3 of 113 comments (clear)

  1. Anonymous advertisers by kurkosdr · · Score: 5, Informative

    Ahh... The joys of having anonymous advertisers, even on well-known sites: Not only some of the ads are of questionable legality, but some of them may actually hurt you. THIS is why AdBlock Edge is a security policy, not an adblocking policy. Don't give me the "freeloader" talk. Either host your own ads and be responsible for them, or partner with reliable ad agencies (and maybe I will unblock them).

  2. Re:Meh by Noah+Haders · · Score: 4, Informative

    Reason number 48372534786 why it's better just to universally block advertisements on the internet.

    Apple has been leading on this front with several initiatives to protect users from malicious ads. One of them was a setting in Safari to only accept cookies from the first-party site, so when you go to cnn.com the browser accepts a cookie from cnn.com but not from malvertiser.com, who has a banner ad on the site.

    This upset google because it cut into their business model of selling effective ad space. So google inserted malicious code into webpages to hack the safari browser and override security settings so it could download unwanted and potentially malicious files onto users computers.

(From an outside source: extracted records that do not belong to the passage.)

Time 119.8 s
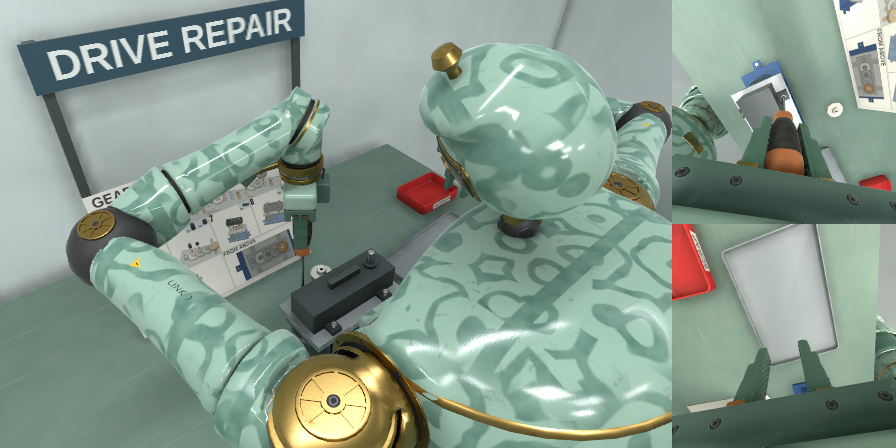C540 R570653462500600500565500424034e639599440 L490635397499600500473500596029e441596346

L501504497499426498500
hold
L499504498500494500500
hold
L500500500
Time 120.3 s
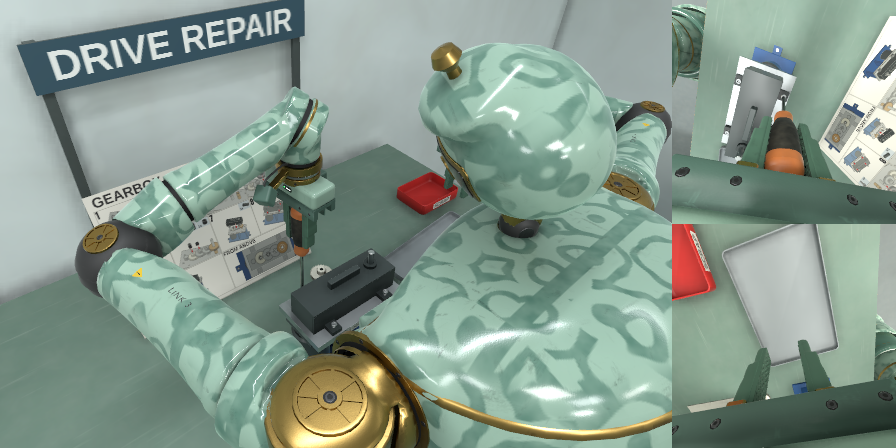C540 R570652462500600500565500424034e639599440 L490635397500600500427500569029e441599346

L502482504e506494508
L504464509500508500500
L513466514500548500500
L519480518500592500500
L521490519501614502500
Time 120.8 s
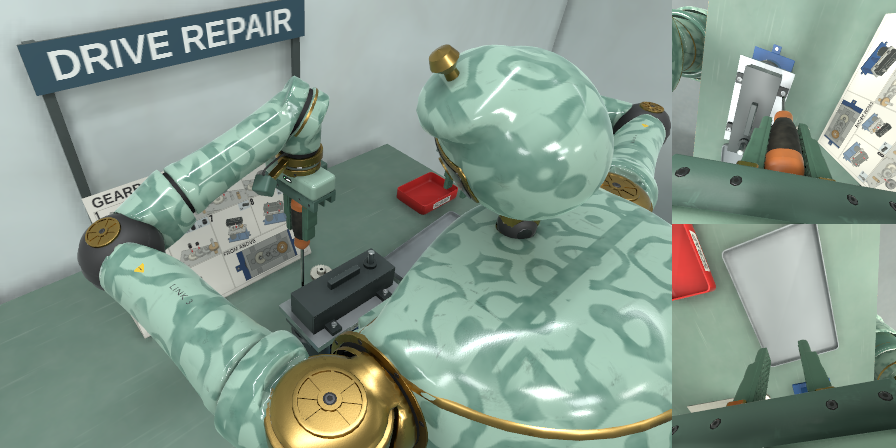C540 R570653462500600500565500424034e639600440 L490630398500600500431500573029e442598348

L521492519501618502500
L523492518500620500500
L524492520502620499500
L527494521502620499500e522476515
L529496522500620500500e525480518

Because of this, google received the biggest fine in FTC history and is being sued for privacy violations in the UK.

    Think about this for a second, and what it means. A website overriding browser security settings to serve unwanted and possibly malicious files. This is outrageous and unethical, and if it were Microsoft then the entire internet community would be enraged. Also think about it in light of this article on malvertisements, which google was actively propagating.

    Apple has since taken the cat and mouse game further, so the setting is "allow from current website only". I expect malvertisers to scramble to overcome this block, but I hope that legitimate respected top tier internet companies act a little more ethically.

  3. Re:Meh by sconeu · · Score: 2, Informative

    Yeah, Apple *really* led with that. Firefox has had a "block third party cookies" setting since day one.

    --
    General Relativity: Space-time tells matter where to go; Matter tells space-time what shape to be.